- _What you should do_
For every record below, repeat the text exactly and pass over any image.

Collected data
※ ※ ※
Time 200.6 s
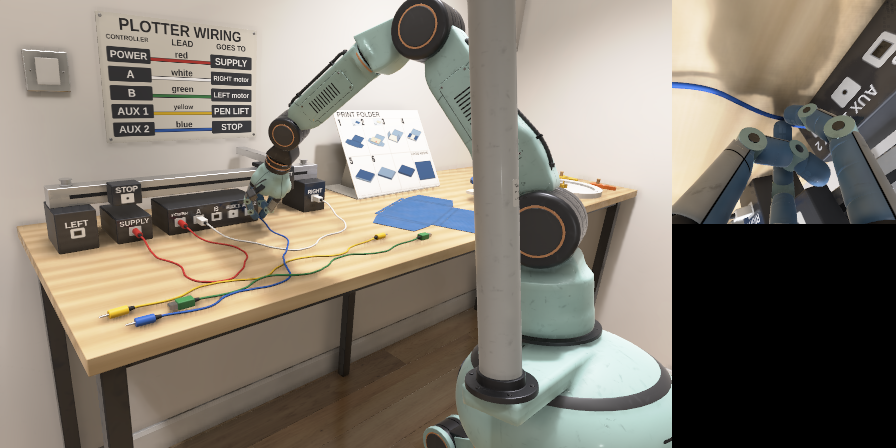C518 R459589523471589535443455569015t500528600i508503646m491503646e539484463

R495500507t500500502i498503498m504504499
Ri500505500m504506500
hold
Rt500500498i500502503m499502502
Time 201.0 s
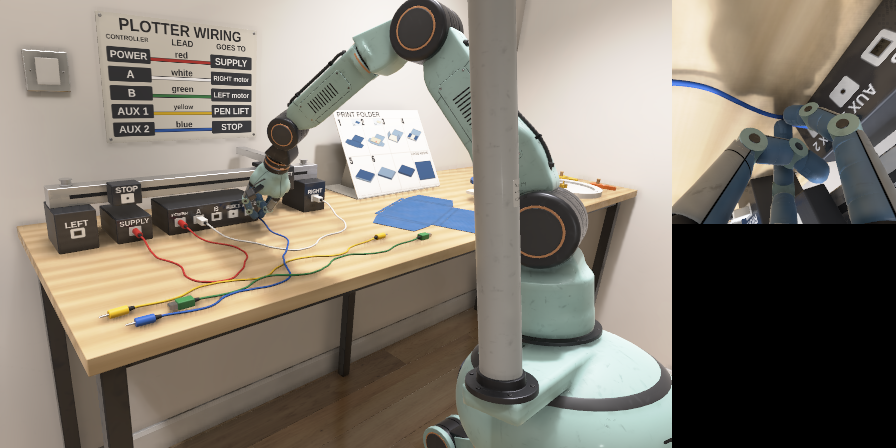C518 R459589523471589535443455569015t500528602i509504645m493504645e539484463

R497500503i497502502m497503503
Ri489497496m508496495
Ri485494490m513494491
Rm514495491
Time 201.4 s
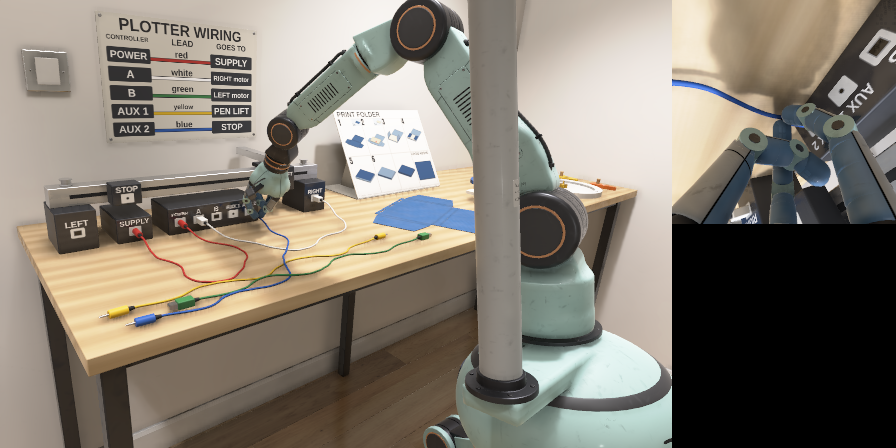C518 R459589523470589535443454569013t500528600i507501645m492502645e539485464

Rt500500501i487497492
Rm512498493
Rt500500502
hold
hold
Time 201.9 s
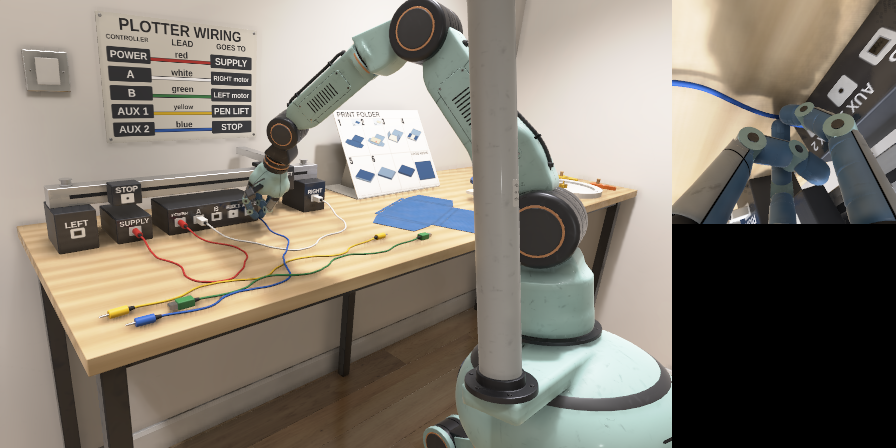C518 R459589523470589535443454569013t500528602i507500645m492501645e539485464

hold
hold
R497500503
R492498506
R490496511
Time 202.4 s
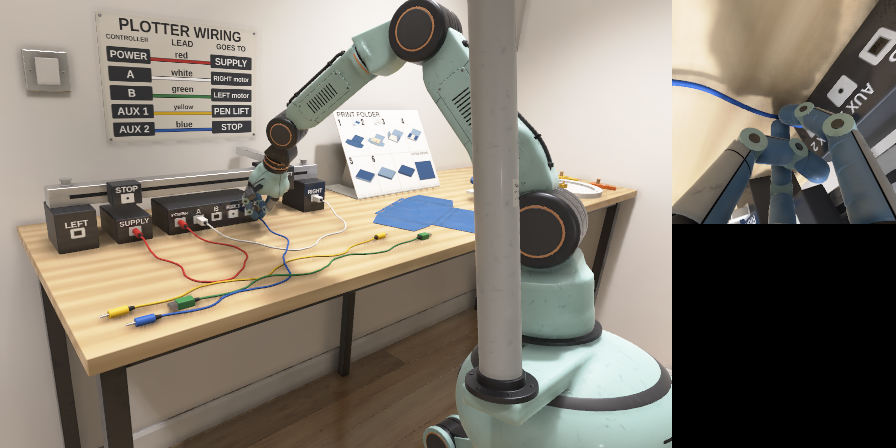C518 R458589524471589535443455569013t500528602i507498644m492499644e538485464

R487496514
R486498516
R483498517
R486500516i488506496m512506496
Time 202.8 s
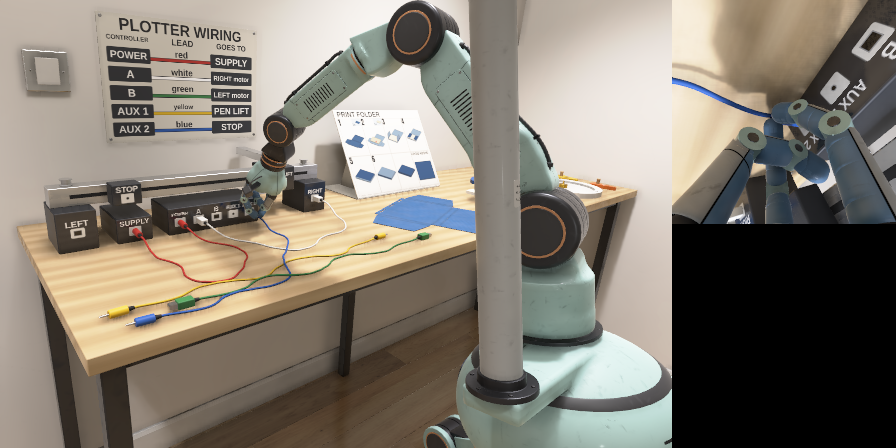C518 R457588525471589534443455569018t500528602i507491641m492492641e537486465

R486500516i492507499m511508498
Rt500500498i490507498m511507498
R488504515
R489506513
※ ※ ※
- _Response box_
Time 200.6 s
C518 R459589523471589535443455569015t500528600i508503646m491503646e539484463

R495500507t500500502i498503498m504504499
Ri500505500m504506500
hold
Rt500500498i500502503m499502502
Time 201.0 s
C518 R459589523471589535443455569015t500528602i509504645m493504645e539484463

R497500503i497502502m497503503
Ri489497496m508496495
Ri485494490m513494491
Rm514495491
Time 201.4 s
C518 R459589523470589535443454569013t500528600i507501645m492502645e539485464

Rt500500501i487497492
Rm512498493
Rt500500502
hold
hold
Time 201.9 s
C518 R459589523470589535443454569013t500528602i507500645m492501645e539485464

hold
hold
R497500503
R492498506
R490496511
Time 202.4 s
C518 R458589524471589535443455569013t500528602i507498644m492499644e538485464

R487496514
R486498516
R483498517
R486500516i488506496m512506496
Time 202.8 s
C518 R457588525471589534443455569018t500528602i507491641m492492641e537486465

R486500516i492507499m511508498
Rt500500498i490507498m511507498
R488504515
R489506513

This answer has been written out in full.